Hamming distance cannot capture the types of variations that arise in biological sequences.


To overcome these limitations, we introduce a more flexible framework based on edit operations.

The idea is simple:

Instead of comparing sequences directly, we ask:

What is the minimum number of operations required to transform one sequence into the other?

The allowed operations are:

  • Substitution: replace one symbol with another
  • Insertion: insert a symbol
  • Deletion: remove a symbol

These operations correspond naturally to biological processes:

  • substitutions model point mutations
  • insertions and deletions (collectively called indels) model structural changes in sequences

This leads to the concept of edit distance, also known as Levenshtein distance.

The edit distance between two sequences is the minimum number of edit operations (substitutions, insertions, deletions) required to transform one sequence into the other.


Consider the sequences:

X: TGGCCGCGCAAAAACAGC
Y: TGACCGCGCAAAA-CAGC

Here, we can transform XX into YY using two operations:

  1. Substitute one residue
  2. Introduce one deletion (or insertion, depending on perspective)

Thus, the edit distance is:

dedit(X,Y)=2d_{\text{edit}}(X, Y) = 2

The edit distance provides a much richer model of sequence similarity:

  • It allows sequences of different lengths
  • It accounts for insertions and deletions
  • It identifies the minimal transformation path between sequences

From a modeling perspective, we are now making the following assumptions:

  • sequences evolve through discrete edit operations
  • all operations have equal cost
  • the best explanation is the one with the fewest operations

So far, we have defined distance measures, where smaller values indicate more similar sequences.

However, in many contexts, it is more natural to think in terms of similarity scores, where larger values indicate better matches.

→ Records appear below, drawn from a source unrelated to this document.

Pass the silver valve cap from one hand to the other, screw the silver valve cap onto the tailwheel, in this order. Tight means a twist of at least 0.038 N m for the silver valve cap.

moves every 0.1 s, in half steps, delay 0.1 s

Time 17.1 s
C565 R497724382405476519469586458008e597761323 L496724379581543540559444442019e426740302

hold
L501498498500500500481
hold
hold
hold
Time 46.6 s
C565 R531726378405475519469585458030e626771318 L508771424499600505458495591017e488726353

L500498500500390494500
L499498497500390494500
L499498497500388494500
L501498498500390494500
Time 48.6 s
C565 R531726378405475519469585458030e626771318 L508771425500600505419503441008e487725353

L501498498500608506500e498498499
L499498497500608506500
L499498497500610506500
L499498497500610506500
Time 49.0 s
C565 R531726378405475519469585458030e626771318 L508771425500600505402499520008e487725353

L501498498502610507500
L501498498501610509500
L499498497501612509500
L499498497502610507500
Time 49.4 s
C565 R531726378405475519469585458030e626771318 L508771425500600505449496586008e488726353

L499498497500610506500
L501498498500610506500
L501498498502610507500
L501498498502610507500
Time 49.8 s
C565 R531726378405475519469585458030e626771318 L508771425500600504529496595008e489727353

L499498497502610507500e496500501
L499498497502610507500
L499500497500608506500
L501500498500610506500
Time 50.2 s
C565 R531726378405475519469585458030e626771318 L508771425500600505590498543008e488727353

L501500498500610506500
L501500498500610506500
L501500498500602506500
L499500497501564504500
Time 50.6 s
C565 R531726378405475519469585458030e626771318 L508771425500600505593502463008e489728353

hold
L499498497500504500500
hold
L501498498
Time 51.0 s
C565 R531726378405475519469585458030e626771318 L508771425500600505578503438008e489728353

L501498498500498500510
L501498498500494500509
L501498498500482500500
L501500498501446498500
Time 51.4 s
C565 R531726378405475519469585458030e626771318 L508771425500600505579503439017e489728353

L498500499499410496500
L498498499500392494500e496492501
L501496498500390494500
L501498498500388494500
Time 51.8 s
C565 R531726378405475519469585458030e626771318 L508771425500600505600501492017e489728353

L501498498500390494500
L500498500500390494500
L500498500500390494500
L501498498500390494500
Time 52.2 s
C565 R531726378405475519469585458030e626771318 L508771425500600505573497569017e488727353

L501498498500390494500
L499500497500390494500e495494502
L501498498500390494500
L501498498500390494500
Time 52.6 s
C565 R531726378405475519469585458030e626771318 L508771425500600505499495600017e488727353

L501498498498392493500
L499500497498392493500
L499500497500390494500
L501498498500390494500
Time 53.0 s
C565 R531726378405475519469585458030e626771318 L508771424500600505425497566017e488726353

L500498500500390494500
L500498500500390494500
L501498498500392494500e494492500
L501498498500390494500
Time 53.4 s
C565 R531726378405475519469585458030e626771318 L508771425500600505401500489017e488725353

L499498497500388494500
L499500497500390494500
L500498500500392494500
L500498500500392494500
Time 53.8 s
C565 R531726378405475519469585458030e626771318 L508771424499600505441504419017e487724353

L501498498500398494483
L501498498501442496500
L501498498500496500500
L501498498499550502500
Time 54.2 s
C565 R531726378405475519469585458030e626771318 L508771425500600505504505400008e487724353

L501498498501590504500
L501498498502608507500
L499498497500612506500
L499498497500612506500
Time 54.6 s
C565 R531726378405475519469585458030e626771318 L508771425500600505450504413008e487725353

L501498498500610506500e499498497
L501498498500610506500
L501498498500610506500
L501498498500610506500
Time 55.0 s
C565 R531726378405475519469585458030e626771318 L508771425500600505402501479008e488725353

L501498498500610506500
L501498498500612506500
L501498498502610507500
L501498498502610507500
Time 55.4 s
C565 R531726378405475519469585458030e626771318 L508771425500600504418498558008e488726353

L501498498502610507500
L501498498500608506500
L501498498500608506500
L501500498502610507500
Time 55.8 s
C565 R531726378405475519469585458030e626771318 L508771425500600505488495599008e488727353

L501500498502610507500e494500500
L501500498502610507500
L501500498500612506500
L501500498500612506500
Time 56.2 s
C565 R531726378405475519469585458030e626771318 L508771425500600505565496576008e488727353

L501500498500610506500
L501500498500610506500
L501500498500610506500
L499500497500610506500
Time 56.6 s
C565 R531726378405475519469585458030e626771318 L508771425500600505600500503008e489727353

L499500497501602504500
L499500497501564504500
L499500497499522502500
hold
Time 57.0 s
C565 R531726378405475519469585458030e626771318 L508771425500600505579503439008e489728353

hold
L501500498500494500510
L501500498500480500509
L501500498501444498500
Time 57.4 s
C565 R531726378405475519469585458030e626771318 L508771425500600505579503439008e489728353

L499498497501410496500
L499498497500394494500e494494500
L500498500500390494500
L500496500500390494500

This leads to an equivalent formulation:

Define the similarity of two sequences as the score of their best alignment.

This shift from distance to score is subtle but important:

  • Distance emphasizes differences
  • Similarity emphasizes matches and conserved structure

Both perspectives are mathematically related, but the scoring formulation is more flexible and better suited for biological modeling.


At this point, we have all the ingredients needed to define sequence alignment formally:

  • sequences as strings
  • edit operations as transformations
  • distance or scoring functions to evaluate similarity

However, one key question remains:

How do we efficiently find the best sequence of operations or the best alignment?

A naive approach would be to enumerate all possible ways of transforming one sequence into another. As we will see in the next section, this quickly becomes computationally infeasible.

This motivates the introduction of dynamic programming, which allows us to solve the problem efficiently by exploiting its recursive structure.


The intuitive notion of sequence similarity can be formalized using distance measures based on edit operations.

  • Hamming distance models substitutions only and requires equal-length sequences
  • Edit distance allows substitutions, insertions, and deletions, providing a more realistic model

These definitions transform sequence comparison into an optimization problem: finding the minimal transformation or, equivalently, the highest-scoring alignment.


  1. Why is Hamming distance insufficient for comparing biological sequences?
  2. How do insertion and deletion operations improve the realism of sequence comparison?
  3. In what sense does edit distance define an optimization problem?
  4. How are distance-based and score-based formulations of similarity related?